Our Addie Bear
I am not really sure where to start this post. It has been a long time since I blogged. There are many reasons for this, but none more pressing than the effect that diabetes has on our daily lives. Our whole family manages this disease with a smile on our faces. We go through the motions of what it takes to keep our little girl safe. But in reality our lives have been turned upside down by this disease.
We no longer get the sleep that we so desperately need. I am no longer a stay at home mom due to insurance costs, copays, medical debt and regular debt that has accrued over the past year and a half. I have to work to pay for those things. My husband works really hard to be able to pay for these things too. We are not working for extra fun money...every cent of every dollar that we earn is spent on our basic living expenses and MEDICAL costs.
But you know what - we press on and we accrue debt, and we are on a first name basis with the people at our pharmacy and I have the school nurse on speed dial. We do this because we love our precious Addie Bear.
We lose sleep and have fear that grows inside of us daily; when the phone rings unexpectedly, when we hear the words "I feel low", when our sweet daughter become stubborn and refuses to check her blood sugar. When we are made aware again of the ramifications of this disease.
The DOC (Diabetes Online Community) is a wonderful resource for getting support and having people you can go to that understand everything you are saying. But the DOC also reminds us of the complications of this disease. Especially this week.
Brent and I were stopped in our tracks this week when we learned of a sweet 13 year old Type 1 diabetic who died unexpectedly overnight. A little piece of our hearts died with that news. We are aware of the complications and we are aware of what can happen. But this made it real. The founder of the DOC board that we read came on and gave us some information about "the dead in bed" syndrome. Something that every parent of a child with diabetes fears to no end.
Brent checked Addie Bear even more last night. I hugged her even tighter today. I am sure we will not sleep soundly again for weeks, unless it is of pure exhaustion.
But despite all this craziness, debt, sleepless nights, and tears that we shed over our little girl, we have hope. We have hope and faith in the Lord.

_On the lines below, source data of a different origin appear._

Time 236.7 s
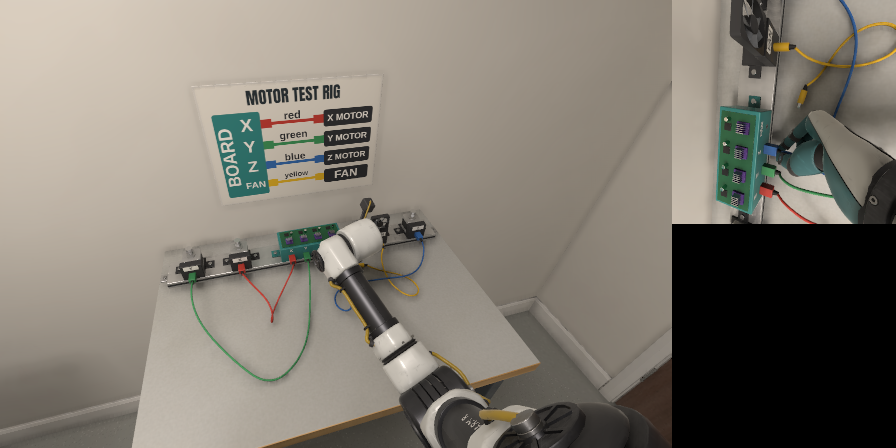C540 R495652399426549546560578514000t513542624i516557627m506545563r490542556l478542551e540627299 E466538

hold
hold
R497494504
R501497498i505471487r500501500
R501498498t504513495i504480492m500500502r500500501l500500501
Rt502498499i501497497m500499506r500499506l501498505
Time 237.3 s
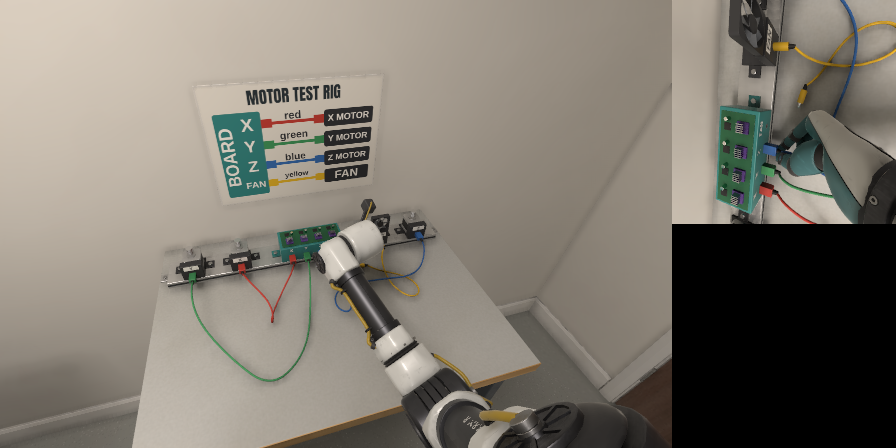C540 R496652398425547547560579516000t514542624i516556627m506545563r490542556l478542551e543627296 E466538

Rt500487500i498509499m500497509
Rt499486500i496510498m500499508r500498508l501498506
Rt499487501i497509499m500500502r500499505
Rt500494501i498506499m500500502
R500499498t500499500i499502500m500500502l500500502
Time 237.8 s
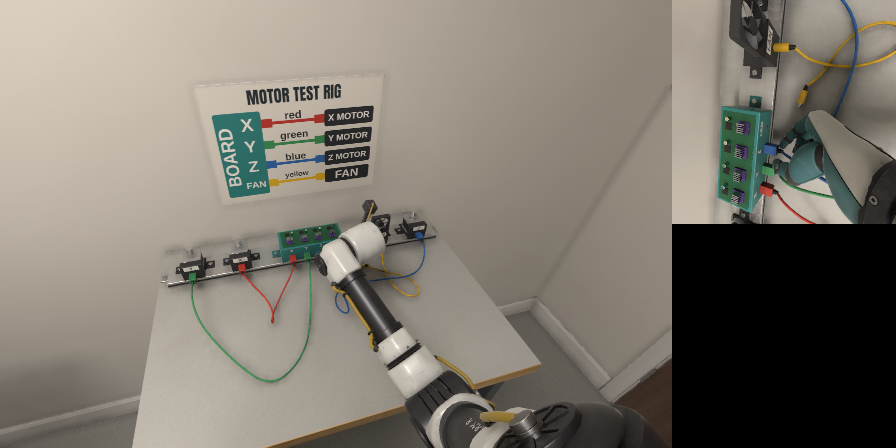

No matter how much we love our Addie Bear, God loves her more.
No matter how much we want to protect our little girl, God wants to protect and care for her more.
Every night and every day, I have to make the conscious decision to give her to our all mighty Lord and trust that His will and His plan are the best for our little girl. This is not always easy, but I have faith in the Lord.
He has brought us through valley after valley with this little angel. He knows the full picture of her story and we are blessed to be a part of it.
I hope and pray that the other d-moms and d-dads are able to trust in the Lord and find rest in His arms. My life verse is Jeremiah 29:11 For I know the plans I have for you," declares the LORD, "plans to prosper you and not to harm you, plans to give you hope and a future.
So for now, I will pray for the dear family that did all they could do to care for their daughter, I will pray for all children affected by this disease, I will pray for all the siblings of Type 1 diabetics (because their worlds are rocked by this disease too), I will pray for rest in my maker's arms, and I will pray for the fear to be removed from my heart as well as my husband's, so we can enjoy our time and journey with our sweet Addie Bear.
God is good all the time; ALL the time, God is good.